The hardest year was probably when we were part of a poorly-planned church-planting team in another nation. We were a year into that experiment when I lost my job, so there we were: locked into what we considered an expensive lease on our home, not just unemployed but completely unemployable because of international law, and increasingly depressed at what we saw (what I saw) as failure all around us. We were broke!

We were facing the possibility of having to forego our date nights. Ouch.


In our work with the church, were trying to get a youth group going for the teenagers, and we were talking with the kids about what night of the week to try to do something. Several folks had several ideas, like humans do.
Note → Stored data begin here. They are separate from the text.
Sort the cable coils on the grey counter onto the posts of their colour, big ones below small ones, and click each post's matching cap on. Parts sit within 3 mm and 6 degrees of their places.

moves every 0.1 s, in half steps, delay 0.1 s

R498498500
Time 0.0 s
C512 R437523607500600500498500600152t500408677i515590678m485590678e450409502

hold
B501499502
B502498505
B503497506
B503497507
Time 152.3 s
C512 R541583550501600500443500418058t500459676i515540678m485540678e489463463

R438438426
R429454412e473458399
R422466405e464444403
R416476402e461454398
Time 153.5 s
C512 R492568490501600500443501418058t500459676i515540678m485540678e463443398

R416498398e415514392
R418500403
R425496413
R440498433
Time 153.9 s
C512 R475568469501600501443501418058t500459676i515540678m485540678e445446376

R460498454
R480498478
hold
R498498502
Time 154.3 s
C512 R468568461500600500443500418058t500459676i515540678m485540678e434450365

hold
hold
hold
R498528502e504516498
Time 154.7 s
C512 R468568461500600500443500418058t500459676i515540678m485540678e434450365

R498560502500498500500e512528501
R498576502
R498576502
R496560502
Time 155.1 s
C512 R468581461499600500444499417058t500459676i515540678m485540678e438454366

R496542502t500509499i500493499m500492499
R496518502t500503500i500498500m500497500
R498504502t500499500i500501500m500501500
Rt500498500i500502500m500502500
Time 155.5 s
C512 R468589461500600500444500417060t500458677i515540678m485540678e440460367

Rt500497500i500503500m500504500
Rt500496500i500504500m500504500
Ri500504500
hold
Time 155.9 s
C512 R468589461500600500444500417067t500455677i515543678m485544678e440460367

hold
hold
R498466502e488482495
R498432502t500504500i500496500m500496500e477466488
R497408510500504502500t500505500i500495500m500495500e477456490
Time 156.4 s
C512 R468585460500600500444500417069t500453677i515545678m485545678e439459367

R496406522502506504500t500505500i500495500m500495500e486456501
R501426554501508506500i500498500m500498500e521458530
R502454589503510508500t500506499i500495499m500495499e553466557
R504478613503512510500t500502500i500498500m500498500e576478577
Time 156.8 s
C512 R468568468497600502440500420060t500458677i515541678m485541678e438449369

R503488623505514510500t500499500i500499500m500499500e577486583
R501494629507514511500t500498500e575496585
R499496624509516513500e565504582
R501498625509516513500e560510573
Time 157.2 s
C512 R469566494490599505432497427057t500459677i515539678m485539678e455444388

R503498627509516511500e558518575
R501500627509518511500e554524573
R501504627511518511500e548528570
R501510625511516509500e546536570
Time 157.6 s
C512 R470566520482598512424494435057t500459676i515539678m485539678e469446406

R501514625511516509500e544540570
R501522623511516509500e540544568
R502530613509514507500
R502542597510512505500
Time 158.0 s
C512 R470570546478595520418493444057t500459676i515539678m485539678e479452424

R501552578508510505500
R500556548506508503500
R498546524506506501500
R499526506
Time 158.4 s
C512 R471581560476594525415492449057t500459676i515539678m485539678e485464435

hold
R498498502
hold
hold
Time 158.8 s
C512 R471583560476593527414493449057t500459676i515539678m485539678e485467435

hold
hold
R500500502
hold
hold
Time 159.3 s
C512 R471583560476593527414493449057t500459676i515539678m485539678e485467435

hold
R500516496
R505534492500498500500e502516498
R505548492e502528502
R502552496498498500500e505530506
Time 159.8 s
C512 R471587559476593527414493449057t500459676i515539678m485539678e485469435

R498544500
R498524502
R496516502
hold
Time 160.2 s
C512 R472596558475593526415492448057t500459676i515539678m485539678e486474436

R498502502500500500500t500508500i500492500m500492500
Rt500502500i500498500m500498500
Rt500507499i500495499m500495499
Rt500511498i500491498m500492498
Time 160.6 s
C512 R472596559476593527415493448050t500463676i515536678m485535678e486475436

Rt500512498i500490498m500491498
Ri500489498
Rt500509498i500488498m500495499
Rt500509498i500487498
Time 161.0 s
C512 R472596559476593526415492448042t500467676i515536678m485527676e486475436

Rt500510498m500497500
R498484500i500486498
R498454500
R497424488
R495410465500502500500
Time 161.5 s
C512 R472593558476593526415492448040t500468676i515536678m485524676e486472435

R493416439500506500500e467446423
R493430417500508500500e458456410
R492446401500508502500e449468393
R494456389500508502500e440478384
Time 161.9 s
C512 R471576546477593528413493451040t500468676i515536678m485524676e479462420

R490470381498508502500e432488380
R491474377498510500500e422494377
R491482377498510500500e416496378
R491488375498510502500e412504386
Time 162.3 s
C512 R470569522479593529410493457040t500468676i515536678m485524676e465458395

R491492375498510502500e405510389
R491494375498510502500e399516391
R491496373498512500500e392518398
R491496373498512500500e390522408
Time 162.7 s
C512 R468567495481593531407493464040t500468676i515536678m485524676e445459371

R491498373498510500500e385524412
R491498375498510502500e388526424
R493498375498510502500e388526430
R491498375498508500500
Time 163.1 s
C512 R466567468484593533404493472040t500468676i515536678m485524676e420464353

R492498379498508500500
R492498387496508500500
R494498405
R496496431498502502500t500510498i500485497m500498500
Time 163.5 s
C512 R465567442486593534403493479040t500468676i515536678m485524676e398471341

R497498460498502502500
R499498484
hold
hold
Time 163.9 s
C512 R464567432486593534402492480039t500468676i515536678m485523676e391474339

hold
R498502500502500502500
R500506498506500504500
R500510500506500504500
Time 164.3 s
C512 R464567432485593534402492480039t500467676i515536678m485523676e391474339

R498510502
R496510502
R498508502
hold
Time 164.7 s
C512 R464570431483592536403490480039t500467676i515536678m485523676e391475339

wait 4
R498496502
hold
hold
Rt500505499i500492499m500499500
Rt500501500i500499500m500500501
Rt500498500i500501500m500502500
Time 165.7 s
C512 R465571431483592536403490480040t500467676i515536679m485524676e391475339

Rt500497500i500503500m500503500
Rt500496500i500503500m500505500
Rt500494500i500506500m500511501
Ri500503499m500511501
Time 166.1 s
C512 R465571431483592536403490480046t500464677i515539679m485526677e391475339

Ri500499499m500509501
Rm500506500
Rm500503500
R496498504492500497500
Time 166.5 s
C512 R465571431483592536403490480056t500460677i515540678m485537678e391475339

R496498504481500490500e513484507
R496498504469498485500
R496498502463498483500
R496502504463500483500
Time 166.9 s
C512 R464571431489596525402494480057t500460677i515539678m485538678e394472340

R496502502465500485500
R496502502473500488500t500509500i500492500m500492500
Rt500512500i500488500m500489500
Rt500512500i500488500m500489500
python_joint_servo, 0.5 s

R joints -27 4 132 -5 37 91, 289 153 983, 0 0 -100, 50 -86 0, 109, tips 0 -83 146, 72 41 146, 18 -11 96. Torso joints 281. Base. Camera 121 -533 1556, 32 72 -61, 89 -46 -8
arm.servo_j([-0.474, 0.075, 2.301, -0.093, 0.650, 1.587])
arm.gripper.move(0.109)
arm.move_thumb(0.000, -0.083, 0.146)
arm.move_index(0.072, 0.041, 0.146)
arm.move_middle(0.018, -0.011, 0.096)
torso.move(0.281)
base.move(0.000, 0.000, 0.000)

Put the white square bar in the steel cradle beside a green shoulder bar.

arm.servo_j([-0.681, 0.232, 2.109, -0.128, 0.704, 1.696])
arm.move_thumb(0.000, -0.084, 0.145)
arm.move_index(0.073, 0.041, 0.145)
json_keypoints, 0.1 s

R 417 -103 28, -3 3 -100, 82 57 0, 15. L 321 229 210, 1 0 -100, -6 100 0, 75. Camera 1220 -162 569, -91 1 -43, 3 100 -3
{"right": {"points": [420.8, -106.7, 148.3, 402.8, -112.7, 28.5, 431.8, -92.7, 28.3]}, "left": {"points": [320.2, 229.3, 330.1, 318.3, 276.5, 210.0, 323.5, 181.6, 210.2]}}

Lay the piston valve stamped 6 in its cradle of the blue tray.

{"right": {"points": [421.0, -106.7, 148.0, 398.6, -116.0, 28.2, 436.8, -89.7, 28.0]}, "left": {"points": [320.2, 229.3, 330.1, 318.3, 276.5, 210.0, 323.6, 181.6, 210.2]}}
“Not Monday nights!” one of the girls said. “Oh, why not Mondays?” I asked. “Because Mondays is when I’m coming over to your house to babysit so you can have your date night!”

I gasped. I didn’t know that they even knew our situation. We started to argue, when her (single) mom came over and backed her up. “We’ve talked about this, and her mind is set, and I don’t suggest you try to change it. She’s as stubborn as I am.”

She went on to explain that they’d watched our relationship, and even though we’d never talked about it, our young family had been teaching them how to do relationships, just by being us. They wanted to give something back for all that we had (unknowingly) given to them.

So for the next year, this young lady came to our house after school. After dinner, she and the kids would get down to the serious business of playing, while my Lady and I headed out the door for a walk or an ice cream cone or something quiet together.

That was one of the most intense years of our lives (we had kind of a lot going on, doncha know); she may have saved our lives.

But God. God knew. Jesus understood something of what it takes to make a successful marriage with His own bride. Father understood how much work fathering actually is. And I think Holy Spirit just wanted to love on our kids and us.

At the end of that year, very large amounts of raw sewage hit the ventilating device, and we left with our proverbial tail between our legs. That experiment had cost us everything, every dime we had, every relationship but our marriage, and except for this one miracle teenager, it might have taken that too.

A decade or more later, completely out of the blue, back in America again and just beginning to get back on our feet, we answered a soft knock at the front door. Here she was again, now a happily married woman, introducing us to this strong man she had fallen in love with. The look in her eyes when she whispered “my husband” was golden. They had just stopped by to thank us for investing in them all those years ago.

We wept. Maybe it wasn’t all wasted effort after all.

God is SO good. Don’t let anyone ever tell you otherwise.